定然是他覺得那嘴唇也是敏感部位,自個兒倒先害了羞。
她只好安靜下來。
卻睡不著。
不管是前世還是今生,她還是第一次夜里身邊躺著個男人——雖然那男人年紀有點小,還……還穿著衣服。
屏風外的燈燭還沒有熄,蘇錦偷眼去瞧,見小狼閉著眼楮,緊抿著嘴唇,枕著左臂側臥在自己身旁,空著的右手輕輕搭在自己的腰間,身體卻似乎有些僵硬,好像生怕踫到自己似的。
蘇錦忍不住揚起了唇角。
這小狼——平日膽子那麼大,今日真的躺在自個兒身邊了,倒周身上下都緊張起來。
「皇上……」蘇錦忍了又忍,終究還是開了口。
「別老這麼叫我了,叫點跟別人不一樣的。」小狼沒睡,蘇錦才一張口,他便開起了條件。
「……小狼……」蘇錦有些為難,但還是叫了。
「不好,不親熱。」小狼抗議道。
蘇錦有心逗逗他,便紅著臉叫道︰「哥……」
「嗯……這個也不賴,可是你上次說什麼‘兄妹**’之類的話,讓我心里有了陰影——這個稱呼也不行了。」小狼毛病倒多得很。
蘇錦也沒轍了︰「那你說怎麼叫,我都听你的。」
「真的?」小狼立刻睜開了眼楮,連眸子都是亮的。
蘇錦嚇了一跳,想反悔卻已經來不及,連忙支吾道︰「當然,如果你不說,也沒什麼……」
「我說啊,當然說。」小狼興奮的坐了起來,雙拳放在腰間輕握著,渾身上下都用著力氣,不像是要說話,倒像是要練功。
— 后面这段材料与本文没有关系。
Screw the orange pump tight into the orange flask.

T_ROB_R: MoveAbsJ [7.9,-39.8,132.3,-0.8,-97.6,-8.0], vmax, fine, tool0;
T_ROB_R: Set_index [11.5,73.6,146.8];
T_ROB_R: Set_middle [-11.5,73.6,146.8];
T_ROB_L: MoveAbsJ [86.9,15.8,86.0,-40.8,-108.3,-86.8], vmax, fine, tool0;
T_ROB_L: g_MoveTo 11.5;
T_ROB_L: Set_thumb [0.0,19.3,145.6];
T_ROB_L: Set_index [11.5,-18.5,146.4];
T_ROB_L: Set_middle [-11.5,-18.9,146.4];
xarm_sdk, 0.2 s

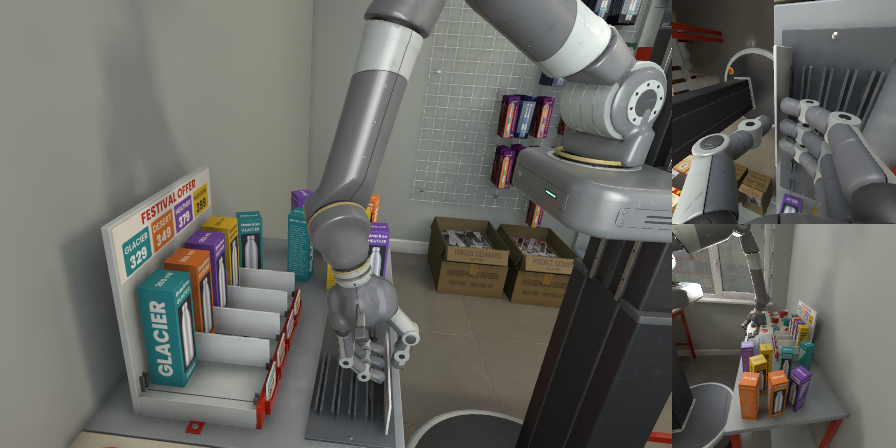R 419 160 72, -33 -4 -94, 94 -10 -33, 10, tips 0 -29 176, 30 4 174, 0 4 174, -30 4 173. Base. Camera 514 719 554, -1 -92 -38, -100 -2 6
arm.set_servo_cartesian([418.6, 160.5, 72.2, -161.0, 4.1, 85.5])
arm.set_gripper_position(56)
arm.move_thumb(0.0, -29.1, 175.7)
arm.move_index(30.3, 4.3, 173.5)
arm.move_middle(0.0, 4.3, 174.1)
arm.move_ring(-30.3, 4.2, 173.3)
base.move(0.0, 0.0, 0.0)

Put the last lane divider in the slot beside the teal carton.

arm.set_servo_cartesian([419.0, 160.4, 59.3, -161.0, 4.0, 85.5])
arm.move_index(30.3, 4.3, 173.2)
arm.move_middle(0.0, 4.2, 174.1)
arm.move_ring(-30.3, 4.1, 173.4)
蘇錦被他逗笑,自覺的往里錯了錯,好給小狼留出多一點的地方,省得像方才那樣伸不開手腳,拘著難受︰「算了,別說了,明兒也是一樣的。」
「不行,今兒就是今兒了。」
小狼仍在運氣,卻總是說不出來,干脆轉向床外,揚聲像門外叫道︰「來人,酒來」
「噗……」蘇錦這次真的笑出了聲,「這還用壯膽兒啊?」
「壯壯膽兒。」小狼倒不害羞。
轉眼沐桃兒便用托盤托著一個小酒壇進來,酒壇邊兒上還放著兩枚精巧的玉杯。
沐桃兒紅著臉,低著頭,把那酒給小狼捧了上來。
「什麼酒?」小狼問道。
「回皇上,果酒。」
「換夜來香。」小狼揮了揮手。
蘇錦嚇了一跳,忙道︰「那個酒勁兒太大了,皇上就先用這果酒吧。」
小狼本不想答應,連手都抬起來要擺一擺了,抬眼卻看見蘇錦滿眼的關切……還似乎有些擔心,心里便明白了,點頭道︰「那酒放在床前,退下去。」
「是。」沐桃兒連忙照做。
等門再次關上,小狼便拿起那壇子酒,拍開了泥封,也不倒進玉杯里,直接對著壇子嘴兒就喝了一氣。
「慢點兒」
蘇錦哪里想到他會這樣?連忙起身把那壇子酒搶過來,低頭一看,早已喝了大半。
「沒勁兒,跟喝水一樣。」小狼紅著臉,打了個酒嗝兒。
蘇錦瞪了他一眼,把那酒壇子放回原處︰「就算沒勁兒,你一下子喝這麼多,這麼猛,那肚子還受得了?」
「受得了,我結實著呢……嗝……」話沒說完,小狼又打了一個酒嗝兒。
這次他真的紅了臉,連連向蘇錦道歉。
「沒事兒,你喝得太急了,任誰都會不舒服。」
「那我說了。」
「說什麼?」蘇錦倒忘了他為什麼喝酒。
小狼也不著急,只是紅著臉笑︰「你不是說,讓我自個兒說,你叫我什麼嗎?」。
「嗯,你說。」
「叫我……夫君……嘿嘿……」平日對什麼都毫不在乎的小狼紅著臉,不好意思的撓起了頭頂。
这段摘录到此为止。